Starting the New Day
Much of the snow did not stick to the floor but instead my hair and jacket. 😶🌫️
As someone interested in eBPF, having researched and developed some eBPF programming, I was especially excited for this convention.
Kickoff Highlights
- A dozen new Cilium case studies from CNCF!
- Cilium 1.16 Release
- netkit release (as performant as
host
network) - multicast, Gateway API 1.1 support
- Improved DNS-based netpol performance (5x reduction in latency)
- Cilium memory usage reduced by ~24%
- netkit release (as performant as
- eBPF is officially standardized under the IETF (RFC 9669)
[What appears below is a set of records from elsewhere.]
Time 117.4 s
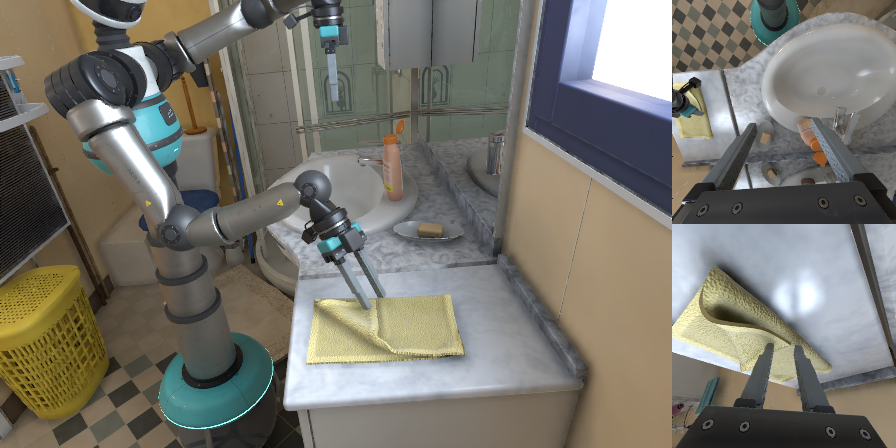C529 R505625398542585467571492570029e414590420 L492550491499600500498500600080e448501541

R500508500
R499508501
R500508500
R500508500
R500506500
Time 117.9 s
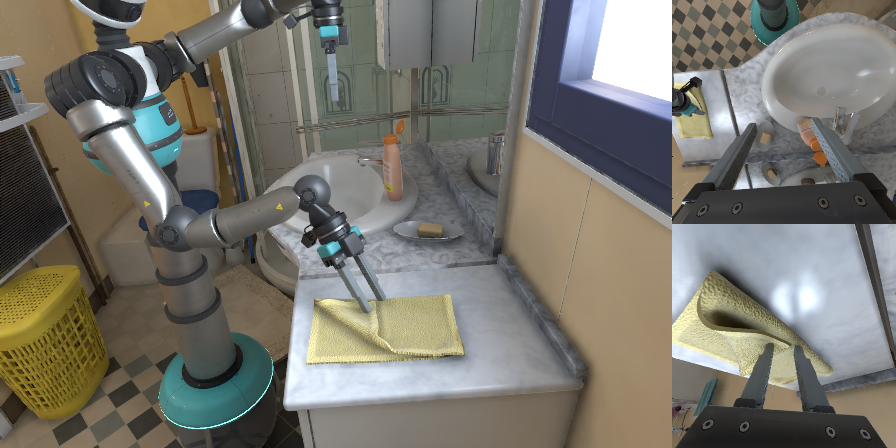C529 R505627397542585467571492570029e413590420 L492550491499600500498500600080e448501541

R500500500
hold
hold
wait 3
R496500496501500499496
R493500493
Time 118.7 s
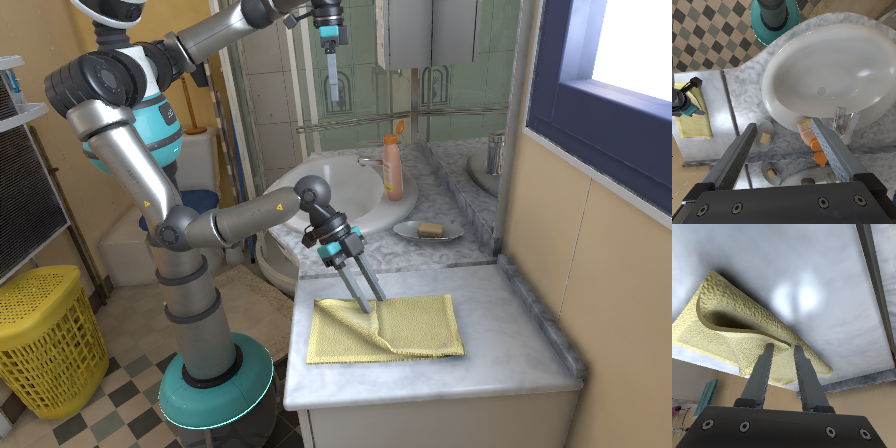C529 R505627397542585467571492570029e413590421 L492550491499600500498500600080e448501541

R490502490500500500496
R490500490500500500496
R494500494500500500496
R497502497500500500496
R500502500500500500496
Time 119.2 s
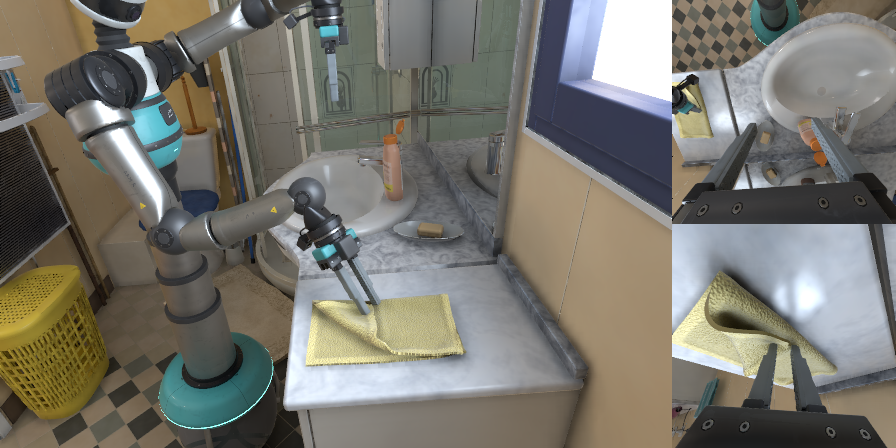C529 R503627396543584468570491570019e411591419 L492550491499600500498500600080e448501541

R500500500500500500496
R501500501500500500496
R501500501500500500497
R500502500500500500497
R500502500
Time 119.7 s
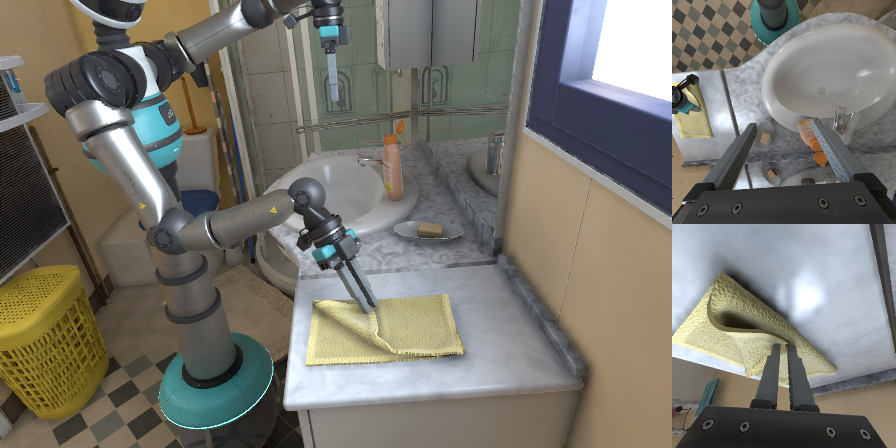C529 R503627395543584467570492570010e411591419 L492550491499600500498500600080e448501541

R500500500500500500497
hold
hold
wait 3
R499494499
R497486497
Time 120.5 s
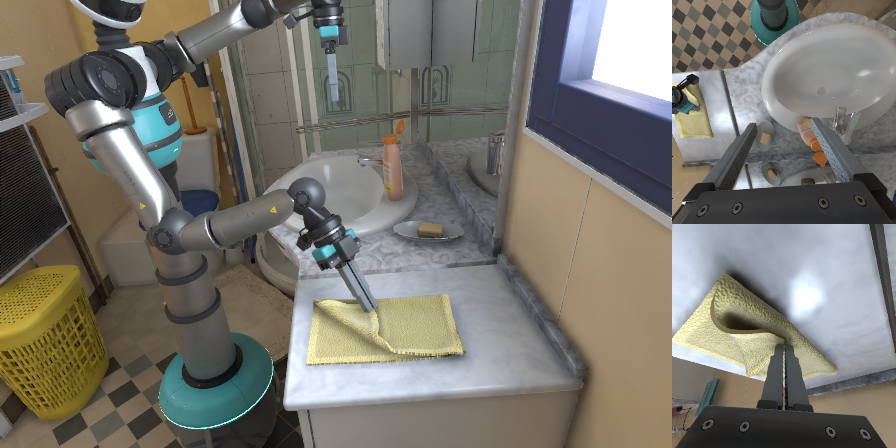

- eBPF threat model published
- State of eBPF Report (Jan 2024)
Standout Talks
The schedule was chock-full of experience. From interesting journeys to yet another problem solved by eBPF, it was an overwhelming amount of information.
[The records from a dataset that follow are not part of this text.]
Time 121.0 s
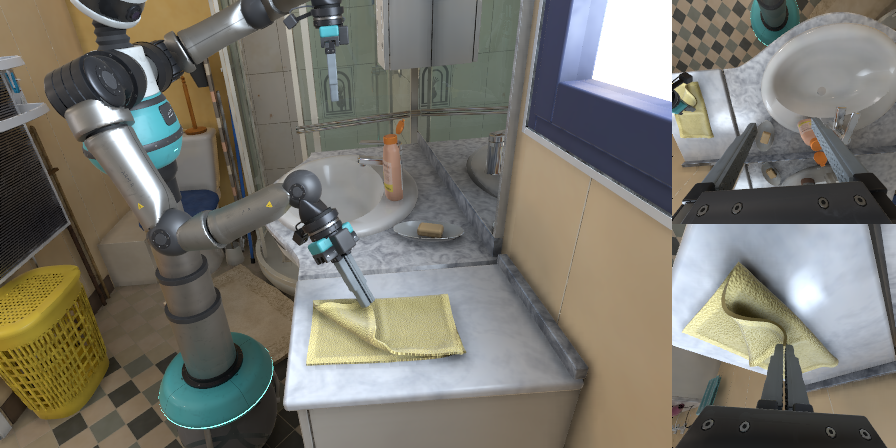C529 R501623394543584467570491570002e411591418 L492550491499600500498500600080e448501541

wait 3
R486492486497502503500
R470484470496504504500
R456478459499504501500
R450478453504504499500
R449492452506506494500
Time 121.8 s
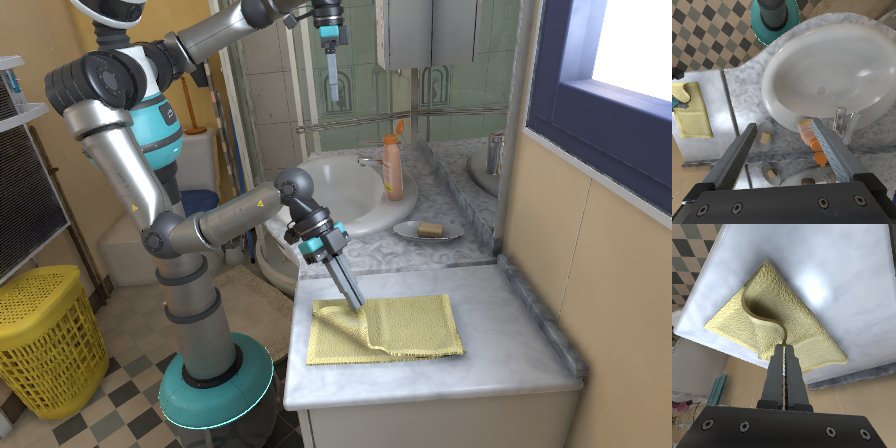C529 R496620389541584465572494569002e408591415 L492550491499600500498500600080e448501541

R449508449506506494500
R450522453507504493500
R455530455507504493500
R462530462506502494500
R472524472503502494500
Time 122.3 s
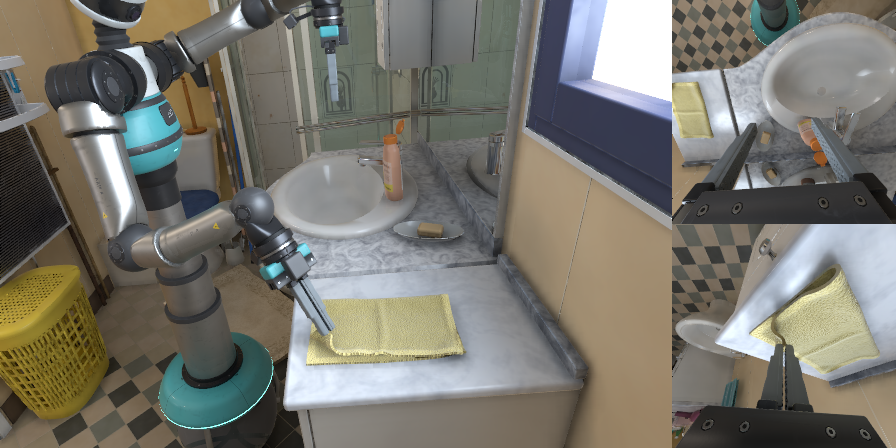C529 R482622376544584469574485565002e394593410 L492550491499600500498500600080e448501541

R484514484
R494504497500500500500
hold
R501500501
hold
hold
- Confluent’s Multi-Cloud Journey into Cilium
- Insightful Traffic Monitoring: Harnessing Cilium for Comprehensive Network Observability
- eBPF for Creating Least Privileged Policies
- Reinventing Seccomp for Fun and Profiles
- Exploring eBPF Use Cases in Cloud-Native Security
- Scaling Network Policy Enforcement Beyond the Cluster Boundary with Cilium
- Lessons Learned Migrating to Modern Multi-Platform eBPF Programs
How to Use XDP and eBPF to Accelerate IPSec Throughput by 400%
Fascinating to find myself following along with an experienced kernel dweller walking us through impressive gains in accelerating IPSec packet transmission by parallelizing flows.
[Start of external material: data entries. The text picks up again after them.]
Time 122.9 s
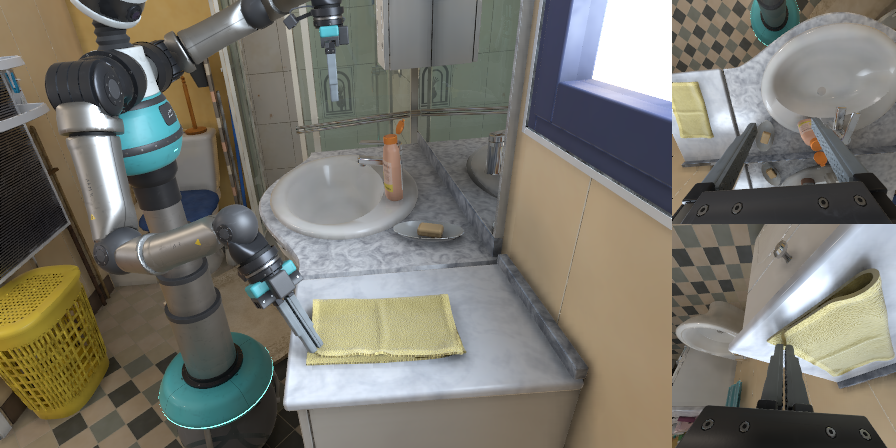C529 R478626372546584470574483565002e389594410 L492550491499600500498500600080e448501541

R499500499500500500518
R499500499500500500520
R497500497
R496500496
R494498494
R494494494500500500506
TIL about the Toeplitz hashing method leveraged at the NIC level to distribute packets. This in turn unlocked the use of more than one core and naturally amplified throughput to unprecedented levels. I also learned that out of the box, eBPF programs will be pinned to a single core. One process, one or more threads pinned to a core. Ryan stated it is seemingly impossible to evenly distribute across multiple cores meaning sporadic bottlenecks at scale even with the gains seen here.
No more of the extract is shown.